Shakespear’s sister’s ‘Stay’ was a mournful love song interrupted by a sudden evil witch growling that she was going to kill you, then going back to the love song.
It’s in the Clapton version too, and yeah, it is a bit displaced and really long. I guess those were the days of prog rock and vinyl singles that really gave you your money’s worth.
Clapton seems to have copied most of the song from that Derek guy…
Graeme Edge is responsible for several such unintentionally hilarious moments of horrendous versification on Moody Blues albums, that being perhaps the worst.
Syd Barrett’s Pink Floyd’s “See Emily Play” is punctuated with sped-up piano bits just after the choruses, that come from nowhere and derail the rhythm. Picking out anomalous parts in Syd Barrett songs is futile though. “Jugband Blues” is a series of anomalous parts one after the other.
Not really songs, per se, but Mike Oldfield had an odd habit of putting novelty tunes at the end of his album-long mid-70s compositions. The second side of Tubular Bells ends with a rollicking version of the Sailor’s Hornpipe, and Ommadawn - the hardcore pre-mental breakdown fan favourite - ends with a curious folksy tune called “On Horseback”.
E.g. after thirty minutes of atmospheric, chin-stroking instrumental Celtic folk-rock fusion the audience gets:
“Hey and away we go
Through the grass, across the snow
Big brown beastie, big brown face
I’d rather be with you than flying through space!”
Along similar lines, The Orb’s UF Orb is a masterpiece of early-90s ambient techno that ends with a minute-long track called “Sticky End”, that sounds like what can only be described as farting noises. British people, eh?
I’m not sure what you mean.
This was one of the biggest reasons why I bought a high-end tape deck back in the day; so I could edit out the damn poetry.
That’s the only version I’ve ever heard. Are you talking about the long, endless boring section after the the good rockin’ part? The part used in Goodfellas when we find the toupe salesman and his wife dead in their car?
Or is there an even longer version?
Clapton was in Derek and the Dominos. There is no Derek.
Twas a joke. Eric Clapton was Derek & The Dominos (along with Jim Gordon, Bobby Whitlock & Carl Radle with Duane Allman sitting in sometimes).

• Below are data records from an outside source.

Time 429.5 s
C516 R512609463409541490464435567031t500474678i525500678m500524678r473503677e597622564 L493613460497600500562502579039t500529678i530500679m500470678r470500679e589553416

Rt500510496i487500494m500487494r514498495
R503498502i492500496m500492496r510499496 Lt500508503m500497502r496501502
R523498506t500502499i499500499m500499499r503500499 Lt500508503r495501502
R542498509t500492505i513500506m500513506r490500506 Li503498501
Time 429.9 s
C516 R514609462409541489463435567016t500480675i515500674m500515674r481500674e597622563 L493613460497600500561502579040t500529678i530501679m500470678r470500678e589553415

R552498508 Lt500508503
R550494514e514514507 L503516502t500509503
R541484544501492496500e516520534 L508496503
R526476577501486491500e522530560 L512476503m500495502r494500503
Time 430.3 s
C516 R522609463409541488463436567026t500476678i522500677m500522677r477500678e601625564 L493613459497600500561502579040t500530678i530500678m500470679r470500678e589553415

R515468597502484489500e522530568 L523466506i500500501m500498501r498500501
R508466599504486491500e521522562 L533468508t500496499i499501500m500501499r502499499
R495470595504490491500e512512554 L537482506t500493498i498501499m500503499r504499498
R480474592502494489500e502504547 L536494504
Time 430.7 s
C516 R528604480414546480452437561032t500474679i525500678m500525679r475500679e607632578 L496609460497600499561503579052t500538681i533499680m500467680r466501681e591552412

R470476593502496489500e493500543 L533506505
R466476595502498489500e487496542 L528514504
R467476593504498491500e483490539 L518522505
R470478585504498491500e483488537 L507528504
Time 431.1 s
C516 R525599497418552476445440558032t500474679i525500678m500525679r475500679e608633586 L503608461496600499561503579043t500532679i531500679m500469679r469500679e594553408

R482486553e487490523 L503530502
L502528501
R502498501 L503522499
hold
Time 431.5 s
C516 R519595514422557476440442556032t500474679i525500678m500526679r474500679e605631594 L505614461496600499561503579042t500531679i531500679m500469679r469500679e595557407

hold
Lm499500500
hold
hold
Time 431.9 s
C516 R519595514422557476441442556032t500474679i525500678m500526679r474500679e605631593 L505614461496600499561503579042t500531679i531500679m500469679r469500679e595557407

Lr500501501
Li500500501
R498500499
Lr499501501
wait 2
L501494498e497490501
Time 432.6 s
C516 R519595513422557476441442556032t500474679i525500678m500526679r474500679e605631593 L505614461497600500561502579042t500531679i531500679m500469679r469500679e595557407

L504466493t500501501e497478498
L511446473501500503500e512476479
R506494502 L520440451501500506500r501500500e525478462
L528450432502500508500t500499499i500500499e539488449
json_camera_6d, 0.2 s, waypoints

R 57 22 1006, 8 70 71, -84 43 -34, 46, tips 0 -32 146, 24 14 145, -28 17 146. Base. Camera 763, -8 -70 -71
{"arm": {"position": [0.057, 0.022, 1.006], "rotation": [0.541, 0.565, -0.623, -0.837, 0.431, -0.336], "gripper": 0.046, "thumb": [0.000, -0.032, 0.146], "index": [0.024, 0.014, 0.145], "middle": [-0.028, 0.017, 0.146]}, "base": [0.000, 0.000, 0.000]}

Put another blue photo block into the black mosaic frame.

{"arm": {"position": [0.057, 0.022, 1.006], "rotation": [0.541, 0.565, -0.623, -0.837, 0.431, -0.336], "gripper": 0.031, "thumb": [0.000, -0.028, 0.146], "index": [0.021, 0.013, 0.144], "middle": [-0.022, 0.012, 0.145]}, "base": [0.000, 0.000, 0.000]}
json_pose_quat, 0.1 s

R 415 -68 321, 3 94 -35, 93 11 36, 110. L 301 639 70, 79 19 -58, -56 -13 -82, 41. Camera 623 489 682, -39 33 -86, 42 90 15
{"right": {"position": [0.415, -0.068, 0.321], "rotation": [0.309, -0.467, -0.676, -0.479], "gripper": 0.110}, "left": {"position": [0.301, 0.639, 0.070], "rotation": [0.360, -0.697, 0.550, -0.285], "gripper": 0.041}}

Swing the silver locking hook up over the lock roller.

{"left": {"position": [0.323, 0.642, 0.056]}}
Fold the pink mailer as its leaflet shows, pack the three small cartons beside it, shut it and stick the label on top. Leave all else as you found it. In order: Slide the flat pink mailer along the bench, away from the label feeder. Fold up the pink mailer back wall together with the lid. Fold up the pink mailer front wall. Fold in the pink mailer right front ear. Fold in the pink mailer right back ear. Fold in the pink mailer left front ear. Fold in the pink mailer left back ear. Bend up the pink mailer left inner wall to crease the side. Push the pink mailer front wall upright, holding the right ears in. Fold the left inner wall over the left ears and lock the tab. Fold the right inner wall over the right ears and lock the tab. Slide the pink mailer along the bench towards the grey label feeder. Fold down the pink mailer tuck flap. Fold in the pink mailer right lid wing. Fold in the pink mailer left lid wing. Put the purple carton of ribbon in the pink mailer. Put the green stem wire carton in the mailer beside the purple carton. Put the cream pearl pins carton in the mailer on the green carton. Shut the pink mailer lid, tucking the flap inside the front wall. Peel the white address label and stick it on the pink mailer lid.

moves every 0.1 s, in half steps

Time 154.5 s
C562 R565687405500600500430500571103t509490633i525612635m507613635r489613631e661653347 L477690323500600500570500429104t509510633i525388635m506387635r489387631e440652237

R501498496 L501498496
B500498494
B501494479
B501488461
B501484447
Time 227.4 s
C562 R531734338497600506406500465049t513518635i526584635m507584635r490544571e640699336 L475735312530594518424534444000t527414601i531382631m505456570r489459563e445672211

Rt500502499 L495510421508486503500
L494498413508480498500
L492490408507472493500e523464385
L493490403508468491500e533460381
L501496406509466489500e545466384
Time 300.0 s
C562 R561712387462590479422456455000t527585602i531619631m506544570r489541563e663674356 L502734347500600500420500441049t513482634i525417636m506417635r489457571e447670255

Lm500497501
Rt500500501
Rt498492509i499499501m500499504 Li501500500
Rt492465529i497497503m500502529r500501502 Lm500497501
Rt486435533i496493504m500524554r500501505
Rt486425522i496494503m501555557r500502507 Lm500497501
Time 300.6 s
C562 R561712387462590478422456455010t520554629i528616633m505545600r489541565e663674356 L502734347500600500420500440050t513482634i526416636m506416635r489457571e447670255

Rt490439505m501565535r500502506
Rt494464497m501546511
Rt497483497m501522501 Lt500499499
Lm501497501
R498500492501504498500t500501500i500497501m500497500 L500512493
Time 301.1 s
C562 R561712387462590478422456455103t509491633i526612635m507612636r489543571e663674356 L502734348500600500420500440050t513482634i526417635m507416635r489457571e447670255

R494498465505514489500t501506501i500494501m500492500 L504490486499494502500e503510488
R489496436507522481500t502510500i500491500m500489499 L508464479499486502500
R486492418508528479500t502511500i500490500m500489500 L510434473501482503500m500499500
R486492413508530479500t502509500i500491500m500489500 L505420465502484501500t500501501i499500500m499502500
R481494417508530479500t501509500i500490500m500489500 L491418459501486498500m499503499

Harry Chapin gave fantastic concerts. In person, the interlude was incredibly moving, but yes, it was a little jarring on the album.
The penultimate stanza in “Tangled up in Blues” by Dylan has always thrown me.
“I lived with them on Montague Street
In a basement down the stairs
There was music in the cafes at night
And revolution in the air
Then he started into dealing with slaves
And something inside of him died
She had to sell everything she owned
And froze up inside
And when finally the bottom fell out
I became withdrawn”
Them? Who’s “them”? Up til that point in the song, it’s been a pretty straight-forward narrative. But now it’s almost as if Dylan has slipped into the third person for one stanza.
I admit that by Dylan’s standards, it’s not particularly opaque and you can at least come up with some plausible interpretations about who “them” is. But every time I listen to the song, I get to this stanza and go “What just happened?”